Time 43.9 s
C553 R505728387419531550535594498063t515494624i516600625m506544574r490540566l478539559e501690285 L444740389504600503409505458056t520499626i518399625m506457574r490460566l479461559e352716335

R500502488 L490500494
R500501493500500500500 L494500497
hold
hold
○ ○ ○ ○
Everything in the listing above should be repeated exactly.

Time 43.9 s
C553 R505728387419531550535594498063t515494624i516600625m506544574r490540566l478539559e501690285 L444740389504600503409505458056t520499626i518399625m506457574r490460566l479461559e352716335

R500502488 L490500494
R500501493500500500500 L494500497
hold
hold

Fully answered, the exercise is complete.